Comparative results of applying the estimated X1 and X2 values with five methods in the GR2M model.

Table 5 The performance comparison of applying the estimated X1 and X2 values in the GR2M model with 6 methods.
Table 6 The performance criteria of the analysis method for estimating parameters.
Figure 8
figure 8

The relationship between the observed runoff and simulated runoff obtained from six methods in X.44, X.67, and X.234.

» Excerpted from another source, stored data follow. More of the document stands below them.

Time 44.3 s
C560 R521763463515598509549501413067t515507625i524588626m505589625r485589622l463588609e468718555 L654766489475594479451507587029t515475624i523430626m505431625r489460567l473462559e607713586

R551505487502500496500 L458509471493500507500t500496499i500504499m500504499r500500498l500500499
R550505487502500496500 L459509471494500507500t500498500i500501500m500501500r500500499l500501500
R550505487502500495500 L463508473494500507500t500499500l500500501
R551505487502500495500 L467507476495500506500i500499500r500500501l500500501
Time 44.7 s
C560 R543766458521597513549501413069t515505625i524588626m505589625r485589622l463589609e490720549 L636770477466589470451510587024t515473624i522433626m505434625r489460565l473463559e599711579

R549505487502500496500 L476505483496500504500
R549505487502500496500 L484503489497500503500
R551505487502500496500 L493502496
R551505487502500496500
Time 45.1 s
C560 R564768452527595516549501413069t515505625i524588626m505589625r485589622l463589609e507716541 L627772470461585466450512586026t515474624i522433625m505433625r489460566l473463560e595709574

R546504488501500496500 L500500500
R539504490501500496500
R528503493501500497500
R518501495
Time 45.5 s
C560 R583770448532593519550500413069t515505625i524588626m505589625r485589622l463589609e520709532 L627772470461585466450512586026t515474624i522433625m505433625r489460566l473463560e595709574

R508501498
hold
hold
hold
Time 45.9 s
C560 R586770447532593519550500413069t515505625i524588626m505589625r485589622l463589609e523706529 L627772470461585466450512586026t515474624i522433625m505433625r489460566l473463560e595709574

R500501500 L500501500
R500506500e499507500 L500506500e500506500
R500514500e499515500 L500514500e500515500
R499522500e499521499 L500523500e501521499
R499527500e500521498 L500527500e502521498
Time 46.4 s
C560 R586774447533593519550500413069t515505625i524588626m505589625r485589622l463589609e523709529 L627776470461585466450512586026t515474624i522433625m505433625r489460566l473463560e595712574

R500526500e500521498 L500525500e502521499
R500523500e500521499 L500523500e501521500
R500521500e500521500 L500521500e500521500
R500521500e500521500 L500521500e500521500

Figure 9 presents a Taylor diagram that compares among five regionalized GR2M model and the calibrated and validated GR2M model. As shown in Fig. 9, all models gave a standard deviation value less than that of the observed runoff time series, except for PSA. RF provided the results closest to GR2M's results, followed by SPA, M5, PSA, and MLP. However, in case of lack of basin's physical characteristics and hydrological data, it would recommend using SPA since it only needs information on the distance between a gauged station (or donor station) and ungauged stations (or a target station).

Figure 9
figure 9

Taylor diagram for the regionalized GR2M model for training and testing stages.

Conclusion

The performance investigation of the regionalized GR2M model parameters for estimating monthly runoff in the ungauged basin was conducted in this research work. We selected 37 runoff gauged stations located in the southern basin, Thailand, as the study case. The regression-based and distance-based methods were applied for this purpose. Using regression-based methods to determine two GR2M parameters, the hydrological data was more suitable group of independent variables than the basin’s physical characteristics. We also found that RF gave the best performance for estimating X1 and X2 values due to providing the lowest error, followed by M5, MLR, SPA, and PSA. However, by simultaneously considering NSE, r, and OI values, RF provided the best performance in estimating monthly runoff time series by giving NSE, r, and OI values of equal or more than 0.70, followed by SPA, M5, MLR, and PSA. Furthermore, by using a Taylor diagram, we found that RF provided the results closest to GR2M's results, followed by SPA, M5, PSA, and MLP. However, in case of lack of basin's physical characteristics and hydrological information, it would recommend using SPA since it only needs information on the distance between a gauged station (or donor station) and ungauged stations (or a target station). Estimating monthly runoff time series in the ungauged basin via the regionalization methods could be drastically useful for water resources planning and management.